We had been hosted by a small Brussels label, run by a friend of ours. It was very nice and cosy. But Belgium is a fairly small territory, split into 2 rather impermeable cultural landscapes. From which you have to choose where you belong. Our music is mostly instrumental, so we thought we needed to find a wider territory to expand ! And Germany is the biggest European country, right ? So we thought it was a good idea to follow that track…

Where do you live and what is the environment like for musicians like you?
The 3 of us live in Brussels. It’s a good place to meet a lot of great musicians. There’s always a nice concert happening somewhere. Unfortunately, the number of places to play in has narrowed, in the post-covid netflix area. People need to go out. That’s where true emotions reach you !

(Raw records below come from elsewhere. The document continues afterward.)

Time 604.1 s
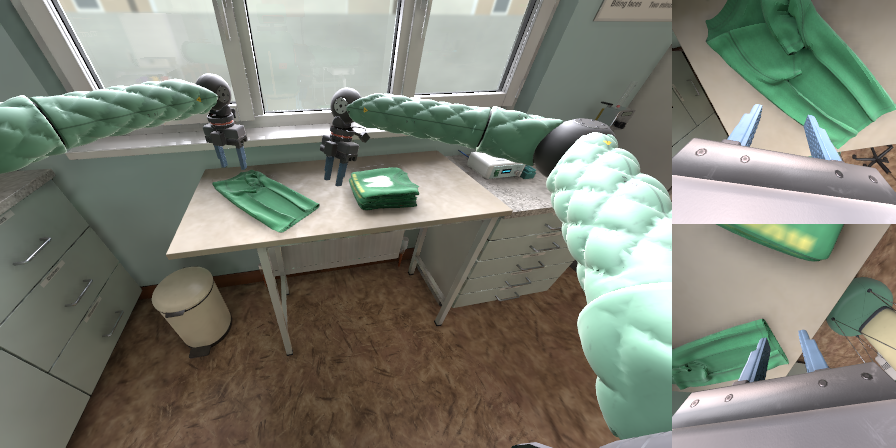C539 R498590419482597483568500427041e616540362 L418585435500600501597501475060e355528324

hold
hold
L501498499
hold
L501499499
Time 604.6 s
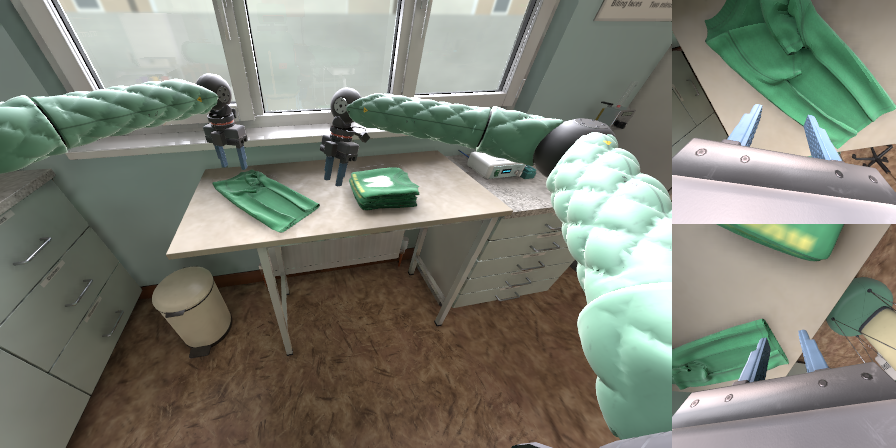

Who are some contemporary musical heroes of yours? 
Too many of our musical heroes are gone. But heroes don’t die, do they ? Miles Davis and David Bowie, Jimi Hendrix and Frank Zappa, Mark Hollis and Mark Sandman, Ennio Morricone and Ryuichi Sakamoto,… their music is very much alive. 

Catherine manages to work with musicians she loves, like Hugo Race, Iggy Pop, John Parish, Pascal Humbert or Simon Huw Jones. Catherine features on a record with Nick Cave but he’s definitely a living musical hero with whom she’d love to play. 

David Sylvian is one of Elie and David’s heroes for sure. Beth Gibbons and Portishead are masters in musical expression. We also really love musicians that play music outside of radio standards, like The Necks, whose music is in constant movement and creation.

Can you tell me about how you go about composing and recording songs?
The music comes through improvisations between the 3 of us. We have never worked from a sketch that one of us brought to rehearsal. We just get together and play. And record everything. In the past, we would work this way through composition, and then learn how to recreate the improvisation, step by step. Get to the studio and record. and hope to get the magic back. This time, we actually recorded most of the music during its very first performance, in total improvisation. Of course, not everything was great. But we selected and edited and kept the essence. The quality of our listening to one another is great. Now of course we need to figure out how it happened ! 😉 . Who plays what ? With what effect and in which part ?

What are your immediate and long term future plans?
We’re playing at the Ancienne Belgique for our showcase of the new album, more venues will come, we are working right now on this near future…  

What should the Weirdo Shrine reader do after reading this interview?
They should go to our bandcamp page, listen to our albums, discover our video clips, specially the two last ones (Improbable & Ascension) directed by our friend, the very talented Karim Ouelhaj.